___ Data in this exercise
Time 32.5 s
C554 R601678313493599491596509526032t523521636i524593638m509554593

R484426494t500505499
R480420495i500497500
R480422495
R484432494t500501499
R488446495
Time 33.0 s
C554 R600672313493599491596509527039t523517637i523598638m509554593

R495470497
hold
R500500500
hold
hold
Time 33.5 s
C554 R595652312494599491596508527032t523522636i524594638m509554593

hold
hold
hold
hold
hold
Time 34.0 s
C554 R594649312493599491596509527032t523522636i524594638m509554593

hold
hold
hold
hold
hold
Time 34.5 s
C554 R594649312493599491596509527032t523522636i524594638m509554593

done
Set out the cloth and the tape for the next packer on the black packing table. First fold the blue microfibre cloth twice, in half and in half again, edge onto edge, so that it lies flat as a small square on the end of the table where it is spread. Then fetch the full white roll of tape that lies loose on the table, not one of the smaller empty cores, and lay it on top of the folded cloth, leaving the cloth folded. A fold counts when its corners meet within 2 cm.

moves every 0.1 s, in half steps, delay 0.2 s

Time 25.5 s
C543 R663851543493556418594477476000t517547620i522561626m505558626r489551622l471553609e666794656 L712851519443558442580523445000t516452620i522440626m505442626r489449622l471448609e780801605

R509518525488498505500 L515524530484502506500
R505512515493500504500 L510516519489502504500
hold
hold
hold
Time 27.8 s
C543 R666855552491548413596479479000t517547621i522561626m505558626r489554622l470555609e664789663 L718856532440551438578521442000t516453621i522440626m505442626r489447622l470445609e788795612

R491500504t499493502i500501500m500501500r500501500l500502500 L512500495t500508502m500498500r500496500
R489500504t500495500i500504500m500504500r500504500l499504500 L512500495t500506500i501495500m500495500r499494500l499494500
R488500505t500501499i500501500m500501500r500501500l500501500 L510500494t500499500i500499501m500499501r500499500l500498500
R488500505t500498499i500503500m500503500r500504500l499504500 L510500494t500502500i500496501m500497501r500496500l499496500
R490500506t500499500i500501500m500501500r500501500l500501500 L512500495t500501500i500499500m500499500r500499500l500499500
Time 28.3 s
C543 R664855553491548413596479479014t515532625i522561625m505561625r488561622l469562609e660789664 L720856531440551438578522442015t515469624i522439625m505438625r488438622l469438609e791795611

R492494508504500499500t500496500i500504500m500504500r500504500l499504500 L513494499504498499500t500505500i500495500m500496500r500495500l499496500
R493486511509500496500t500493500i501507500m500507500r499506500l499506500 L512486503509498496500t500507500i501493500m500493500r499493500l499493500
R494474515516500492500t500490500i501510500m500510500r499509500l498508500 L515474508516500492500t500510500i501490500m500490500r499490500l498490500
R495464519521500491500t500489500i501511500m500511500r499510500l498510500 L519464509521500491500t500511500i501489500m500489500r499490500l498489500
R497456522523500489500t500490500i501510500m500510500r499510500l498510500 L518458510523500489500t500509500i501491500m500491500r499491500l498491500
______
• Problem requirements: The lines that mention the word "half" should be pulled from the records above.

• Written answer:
Set out the cloth and the tape for the next packer on the black packing table. First fold the blue microfibre cloth twice, in half and in half again, edge onto edge, so that it lies flat as a small square on the end of the table where it is spread. Then fetch the full white roll of tape that lies loose on the table, not one of the smaller empty cores, and lay it on top of the folded cloth, leaving the cloth folded. A fold counts when its corners meet within 2 cm.
moves every 0.1 s, in half steps, delay 0.2 s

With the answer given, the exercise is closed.